Kritik äußert er auch an der Reaktion auf einen Brandanschlag auf sein Anwesen im Januar. Seine Partei habe drei Tage gebraucht, »um sich überhaupt in irgendeiner Form dazu öffentlich zu äußern, auch wenn der Parteivorsitzende mich am Tag nach dem Anschlag anrief. Drei Tage öffentliches Schweigen in einer Situation, in der ein politisch motivierter Angriff gegen einen Antisemitismusbeauftragten stattgefunden hatte. Dieses Schweigen hat mich tief verletzt. Es war ein Moment, in dem ich sehr deutlich gespürt habe, wie groß die Distanz zwischen mir und meiner eigenen Partei inzwischen geworden ist«, so Büttner.
Parteiausschlussverfahren war im Gang
Ein weiterer Kritikpunkt Büttners sei das gegen ihn angestrengte Parteiausschlussverfahren. »Die Bundesschiedskommission hat mir mitgeteilt, dass der Antrag gegen mich aus ihrer Sicht nicht unbegründet sei. Man muss sich diesen Vorgang einmal vor Augen führen: Der Antisemitismusbeauftragte eines Bundeslandes steht in seiner eigenen Partei unter Ausschlussverdacht, weil er Antisemitismus klar benennt. Das ist politisch absurd. Ebenso absurd ist die gleichzeitig verbreitete Behauptung, es gebe in dieser Partei kein Antisemitismusproblem.«
Wenn man den Zionismus delegitimiere, könne man nicht glaubwürdig gegen Judenhass ankämpfen, meint Büttner. »All das ist nicht mehr meine politische Heimat«, schreibt er in seinem Austrittsbrief. Er könne daher nicht mehr in der Linkspartei bleiben.
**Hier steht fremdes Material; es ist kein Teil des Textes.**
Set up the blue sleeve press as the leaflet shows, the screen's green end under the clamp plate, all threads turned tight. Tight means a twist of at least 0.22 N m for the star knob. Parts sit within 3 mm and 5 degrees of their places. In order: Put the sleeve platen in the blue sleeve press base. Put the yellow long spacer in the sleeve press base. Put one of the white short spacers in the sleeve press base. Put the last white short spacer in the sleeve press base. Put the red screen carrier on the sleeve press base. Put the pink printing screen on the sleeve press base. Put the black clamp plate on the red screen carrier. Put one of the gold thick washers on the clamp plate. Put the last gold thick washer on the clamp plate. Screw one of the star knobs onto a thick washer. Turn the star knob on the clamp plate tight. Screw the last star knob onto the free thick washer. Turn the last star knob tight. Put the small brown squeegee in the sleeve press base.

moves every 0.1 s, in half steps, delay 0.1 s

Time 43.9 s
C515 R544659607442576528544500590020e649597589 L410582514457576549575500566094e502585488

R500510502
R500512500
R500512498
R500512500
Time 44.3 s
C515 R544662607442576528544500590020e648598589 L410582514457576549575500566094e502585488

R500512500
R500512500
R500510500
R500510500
Büttner war vor seinem Beitritt zur Linkspartei Mitglied der FDP in Brandenburg und zeitweise auch Fraktionsvorsitzender der Liberalen im Landtag von Brandenburg. Politiker anderer Parteien begrüßten seinen Austritt. »Wir haben großen Respekt vor der Arbeit von Andreas Büttner als Antisemitismusbeauftragter des Landes Brandenburg. Gut ist, dass er dieses wichtige Amt weiterhin ausübt. Wir begrüßen seine klare Haltung gegen jeden Antisemitismus. Seine Entscheidung ist vor diesem Hintergrund folgerichtig«, sagte der brandenburgische Landesvorsitzende von Bündnis90/Die Grünen, Clemens Rostock.